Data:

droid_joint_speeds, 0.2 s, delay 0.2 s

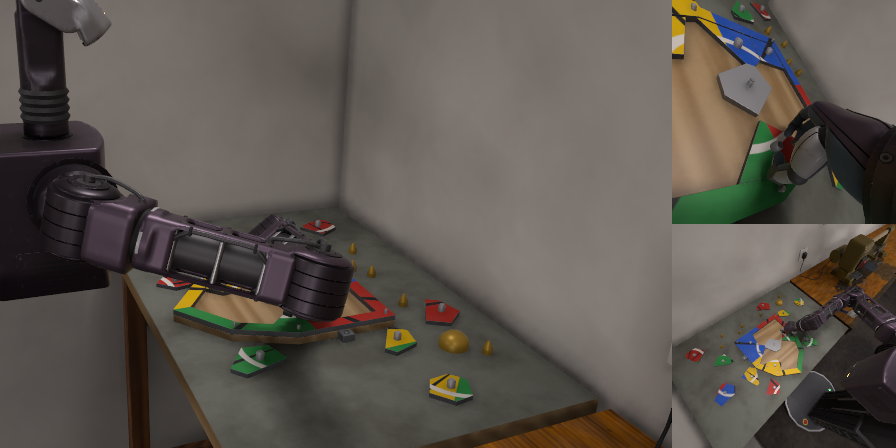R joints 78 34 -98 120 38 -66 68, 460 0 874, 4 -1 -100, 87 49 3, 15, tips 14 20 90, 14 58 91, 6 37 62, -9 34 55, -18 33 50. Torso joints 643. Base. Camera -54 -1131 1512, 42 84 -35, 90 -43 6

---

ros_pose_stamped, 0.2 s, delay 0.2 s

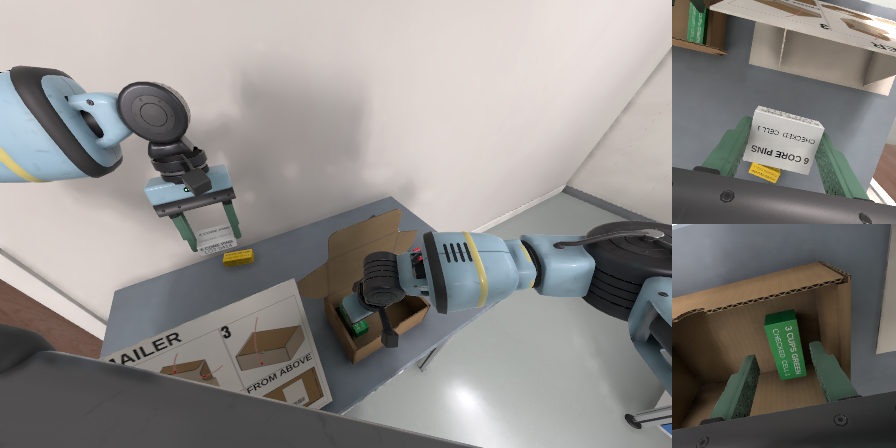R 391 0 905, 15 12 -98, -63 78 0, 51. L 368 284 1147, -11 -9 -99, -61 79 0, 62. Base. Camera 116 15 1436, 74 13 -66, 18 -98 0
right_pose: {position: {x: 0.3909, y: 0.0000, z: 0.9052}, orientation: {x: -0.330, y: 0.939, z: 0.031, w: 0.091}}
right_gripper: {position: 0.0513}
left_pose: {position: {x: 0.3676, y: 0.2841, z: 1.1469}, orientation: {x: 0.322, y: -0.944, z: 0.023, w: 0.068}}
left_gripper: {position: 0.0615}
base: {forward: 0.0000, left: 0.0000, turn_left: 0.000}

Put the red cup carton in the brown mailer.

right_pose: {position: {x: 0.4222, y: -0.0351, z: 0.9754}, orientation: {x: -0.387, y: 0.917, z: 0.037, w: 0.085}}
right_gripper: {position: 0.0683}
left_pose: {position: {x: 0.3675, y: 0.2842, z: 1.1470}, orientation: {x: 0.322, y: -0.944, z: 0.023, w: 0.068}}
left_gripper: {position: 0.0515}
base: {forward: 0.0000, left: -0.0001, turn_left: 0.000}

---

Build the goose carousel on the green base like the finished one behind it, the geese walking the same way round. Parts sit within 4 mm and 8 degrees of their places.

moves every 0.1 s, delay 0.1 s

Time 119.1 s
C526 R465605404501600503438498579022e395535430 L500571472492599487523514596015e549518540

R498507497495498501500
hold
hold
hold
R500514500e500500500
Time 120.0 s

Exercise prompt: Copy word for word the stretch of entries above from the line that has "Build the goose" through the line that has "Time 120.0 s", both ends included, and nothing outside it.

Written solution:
Build the goose carousel on the green base like the finished one behind it, the geese walking the same way round. Parts sit within 4 mm and 8 degrees of their places.

moves every 0.1 s, delay 0.1 s

Time 119.1 s
C526 R465605404501600503438498579022e395535430 L500571472492599487523514596015e549518540

R498507497495498501500
hold
hold
hold
R500514500e500500500
Time 120.0 s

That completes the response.